バチが当たったんだね




かねてから大好きだったバイト先の社員の先輩が、急遽異動が決まって今月いっぱいで去ることになった。
僕はこの先輩のことが大好きだった。本当に本当に大好きだった。お人好しすぎるところも、誰かに頼むくらいなら自分でやるからと一人でパンパンに仕事をこなすとこも、電話なのにニコニコペコペコするとこも、耳障りのいい声も、よく周りを見ているとこも、疲れているとたくさんミスするとこも、全部まるごと好きだった。
出会ってからまもなくで、この人はきっと、過酷な労働環境だった前職のおかげで、きつくてしんどいことが当たり前の体になっているのだと思った。普通に時間外で何時間も働くし、無謀な量の仕事も引き受けるし、そのくせいつもニコニコしている。苦労者の、麻痺したムーブだと感じた。
僕が少しでもこの先輩の負担を減らせたらと思った。テキトーに働いていたバイトが一変した。たくさん動いた。先輩が時間内で帰れるようにうんと動いた、効率よく立ち回った。先輩は定時で帰れる日が増えてきた。僕はこんなことで自分の存在意義を見出し、生きがいを感じてしまっていた。

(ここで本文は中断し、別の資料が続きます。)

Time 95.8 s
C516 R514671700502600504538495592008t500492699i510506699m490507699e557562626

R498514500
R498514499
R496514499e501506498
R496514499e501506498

本来の僕の目標を考えると、バイトは早く辞めるのがベストで、嫌で嫌でしょうがないような、早く辞めたくて仕方がないような存在であるべきで、モチベーションなんて持ってはいけないものだった。そのはずだった。
それなのに僕という人間はそんな意志も弱く刹那的な思考で、想いが強くなったこの先輩に対して寄り添っていくことがモチベーションになり、バイトに行くのが楽しみの一つになり、生活に活気を生む要素にしてしまっていた。それで本来の目標が疎かになり棒に振った日が何度あっただろうか。

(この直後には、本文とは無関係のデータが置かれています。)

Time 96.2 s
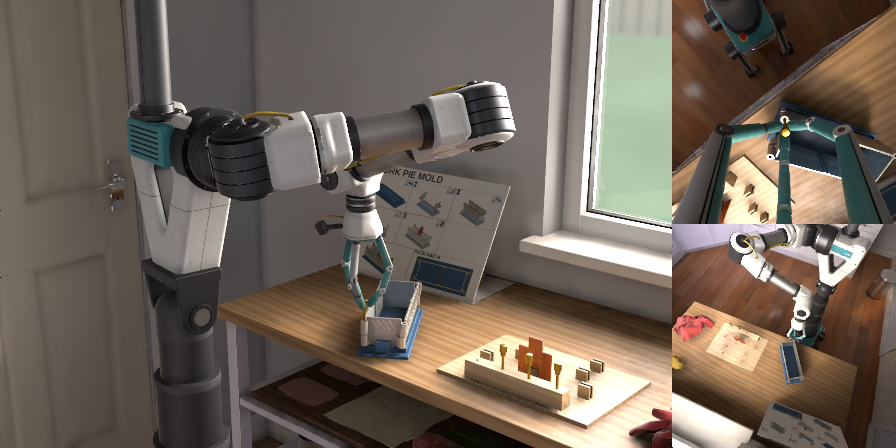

バチが当たったのだろうと、今、ずっと、言い聞かせている。
悲しさから目を背けるように、寂しさにどっぷり沈み込まないように、
僕の生活に喝を入れるための、バチだと、
言い聞かせている。
涙を押し込むように、
言い聞かせている。
僕は僕のことしか考えている暇はないはずだから、
この先輩はぜったいにぜったいに、
この先幸せが訪れるから、
僕が手を差し伸べなくたって、
この人の人生に僕がいなくたって、
きっと幸せになるから、
だから区切りにしようと、元々の生活に戻ろうと、
今も、
朝からずっと、
夜になっても、
ずっとずっと言い聞かせている。